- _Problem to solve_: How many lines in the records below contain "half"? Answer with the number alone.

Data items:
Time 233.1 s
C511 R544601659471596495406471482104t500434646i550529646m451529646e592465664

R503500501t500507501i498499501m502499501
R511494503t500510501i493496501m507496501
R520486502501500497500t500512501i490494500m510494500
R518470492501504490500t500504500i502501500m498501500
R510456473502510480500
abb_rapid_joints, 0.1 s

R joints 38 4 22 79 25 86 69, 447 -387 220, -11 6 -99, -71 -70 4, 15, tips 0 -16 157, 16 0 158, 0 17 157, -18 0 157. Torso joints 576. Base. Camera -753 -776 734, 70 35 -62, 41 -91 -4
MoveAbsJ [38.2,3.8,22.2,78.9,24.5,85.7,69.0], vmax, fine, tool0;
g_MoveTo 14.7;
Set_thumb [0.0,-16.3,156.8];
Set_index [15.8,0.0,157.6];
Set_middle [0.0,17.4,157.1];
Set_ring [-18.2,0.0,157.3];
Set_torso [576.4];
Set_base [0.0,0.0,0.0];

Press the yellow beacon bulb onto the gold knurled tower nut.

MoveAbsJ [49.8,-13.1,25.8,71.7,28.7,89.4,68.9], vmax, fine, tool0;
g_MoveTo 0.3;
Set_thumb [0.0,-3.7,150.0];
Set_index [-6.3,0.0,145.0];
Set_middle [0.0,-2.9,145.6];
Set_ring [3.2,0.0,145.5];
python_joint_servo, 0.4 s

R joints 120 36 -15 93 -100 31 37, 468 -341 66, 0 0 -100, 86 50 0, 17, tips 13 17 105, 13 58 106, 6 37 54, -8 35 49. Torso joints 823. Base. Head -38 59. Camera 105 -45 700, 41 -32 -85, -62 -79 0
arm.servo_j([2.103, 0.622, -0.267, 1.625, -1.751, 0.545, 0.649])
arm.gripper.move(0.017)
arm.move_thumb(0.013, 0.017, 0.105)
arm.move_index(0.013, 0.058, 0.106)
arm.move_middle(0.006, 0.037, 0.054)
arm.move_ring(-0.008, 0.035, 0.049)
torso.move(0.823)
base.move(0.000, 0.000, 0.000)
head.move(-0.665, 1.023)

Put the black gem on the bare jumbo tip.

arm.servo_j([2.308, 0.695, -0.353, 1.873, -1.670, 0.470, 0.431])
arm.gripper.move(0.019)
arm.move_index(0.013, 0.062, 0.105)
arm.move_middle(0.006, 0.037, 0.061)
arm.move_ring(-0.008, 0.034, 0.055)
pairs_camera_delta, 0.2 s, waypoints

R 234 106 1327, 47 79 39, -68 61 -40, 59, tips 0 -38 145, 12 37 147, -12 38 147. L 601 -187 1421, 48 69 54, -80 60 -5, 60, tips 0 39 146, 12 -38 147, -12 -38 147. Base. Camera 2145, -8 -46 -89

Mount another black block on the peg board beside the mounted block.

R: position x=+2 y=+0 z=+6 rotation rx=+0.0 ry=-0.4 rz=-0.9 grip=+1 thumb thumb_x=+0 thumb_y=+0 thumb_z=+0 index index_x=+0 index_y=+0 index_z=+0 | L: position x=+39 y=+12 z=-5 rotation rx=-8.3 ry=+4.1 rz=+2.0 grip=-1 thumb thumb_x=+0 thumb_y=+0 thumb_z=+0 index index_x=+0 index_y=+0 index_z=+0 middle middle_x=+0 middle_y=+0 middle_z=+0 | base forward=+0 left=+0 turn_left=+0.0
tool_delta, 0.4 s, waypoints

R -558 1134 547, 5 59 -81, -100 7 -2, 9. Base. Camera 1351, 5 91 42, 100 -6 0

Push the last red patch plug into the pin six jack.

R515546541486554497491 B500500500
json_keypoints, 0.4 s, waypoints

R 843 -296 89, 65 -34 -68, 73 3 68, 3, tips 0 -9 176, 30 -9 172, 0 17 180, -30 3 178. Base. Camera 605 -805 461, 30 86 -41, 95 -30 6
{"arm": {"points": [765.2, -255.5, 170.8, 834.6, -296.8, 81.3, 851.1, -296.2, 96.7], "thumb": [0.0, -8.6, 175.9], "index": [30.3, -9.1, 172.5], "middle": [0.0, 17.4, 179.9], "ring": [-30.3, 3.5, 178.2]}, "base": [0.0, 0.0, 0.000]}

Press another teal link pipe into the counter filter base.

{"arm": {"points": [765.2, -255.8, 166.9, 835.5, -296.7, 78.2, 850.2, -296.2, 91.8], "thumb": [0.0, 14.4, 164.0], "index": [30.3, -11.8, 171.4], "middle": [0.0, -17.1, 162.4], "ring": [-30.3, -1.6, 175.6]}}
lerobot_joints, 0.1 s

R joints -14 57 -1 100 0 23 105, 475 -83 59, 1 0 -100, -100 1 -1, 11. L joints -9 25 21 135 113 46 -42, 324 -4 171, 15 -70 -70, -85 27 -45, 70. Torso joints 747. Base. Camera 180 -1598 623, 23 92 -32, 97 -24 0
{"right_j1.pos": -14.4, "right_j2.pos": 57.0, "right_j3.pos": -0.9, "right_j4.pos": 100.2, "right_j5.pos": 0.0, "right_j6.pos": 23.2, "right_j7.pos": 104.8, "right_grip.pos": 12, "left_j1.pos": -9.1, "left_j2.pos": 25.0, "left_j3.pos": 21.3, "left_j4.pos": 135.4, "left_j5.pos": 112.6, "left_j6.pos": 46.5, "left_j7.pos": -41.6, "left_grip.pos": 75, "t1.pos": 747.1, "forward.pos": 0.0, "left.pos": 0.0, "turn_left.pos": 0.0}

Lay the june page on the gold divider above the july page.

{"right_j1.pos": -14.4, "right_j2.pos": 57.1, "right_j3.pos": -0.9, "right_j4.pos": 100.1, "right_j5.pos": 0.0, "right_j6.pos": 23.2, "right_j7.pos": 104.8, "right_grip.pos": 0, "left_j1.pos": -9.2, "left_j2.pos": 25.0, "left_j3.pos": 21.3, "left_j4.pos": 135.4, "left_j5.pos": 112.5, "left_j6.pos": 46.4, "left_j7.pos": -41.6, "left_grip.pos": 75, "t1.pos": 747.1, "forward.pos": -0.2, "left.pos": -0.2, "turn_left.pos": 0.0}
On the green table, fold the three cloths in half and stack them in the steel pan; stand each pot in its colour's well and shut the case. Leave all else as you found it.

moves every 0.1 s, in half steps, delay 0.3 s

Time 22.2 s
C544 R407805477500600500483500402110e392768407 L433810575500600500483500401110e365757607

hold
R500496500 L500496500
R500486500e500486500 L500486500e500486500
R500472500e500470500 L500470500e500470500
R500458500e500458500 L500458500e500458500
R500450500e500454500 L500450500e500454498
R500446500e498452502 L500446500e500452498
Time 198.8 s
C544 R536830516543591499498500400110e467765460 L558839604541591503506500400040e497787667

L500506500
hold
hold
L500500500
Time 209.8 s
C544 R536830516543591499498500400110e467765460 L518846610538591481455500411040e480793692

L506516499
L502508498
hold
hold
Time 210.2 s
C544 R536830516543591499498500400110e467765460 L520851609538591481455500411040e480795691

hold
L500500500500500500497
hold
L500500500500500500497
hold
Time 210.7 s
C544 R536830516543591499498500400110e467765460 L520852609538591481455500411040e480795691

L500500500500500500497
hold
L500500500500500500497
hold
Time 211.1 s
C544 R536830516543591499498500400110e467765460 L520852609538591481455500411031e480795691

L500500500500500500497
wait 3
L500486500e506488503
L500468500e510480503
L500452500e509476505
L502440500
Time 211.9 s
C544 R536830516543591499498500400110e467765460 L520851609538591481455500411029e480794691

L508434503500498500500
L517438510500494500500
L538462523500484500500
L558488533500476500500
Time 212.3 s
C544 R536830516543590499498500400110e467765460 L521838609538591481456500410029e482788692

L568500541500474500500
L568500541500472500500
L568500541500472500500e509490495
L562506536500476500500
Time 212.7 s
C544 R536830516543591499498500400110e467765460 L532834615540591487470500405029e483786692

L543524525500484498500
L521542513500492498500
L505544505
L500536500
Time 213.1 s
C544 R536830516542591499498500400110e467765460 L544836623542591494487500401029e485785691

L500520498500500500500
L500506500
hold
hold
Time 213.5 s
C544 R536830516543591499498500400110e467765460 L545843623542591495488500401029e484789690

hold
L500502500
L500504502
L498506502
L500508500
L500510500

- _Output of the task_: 2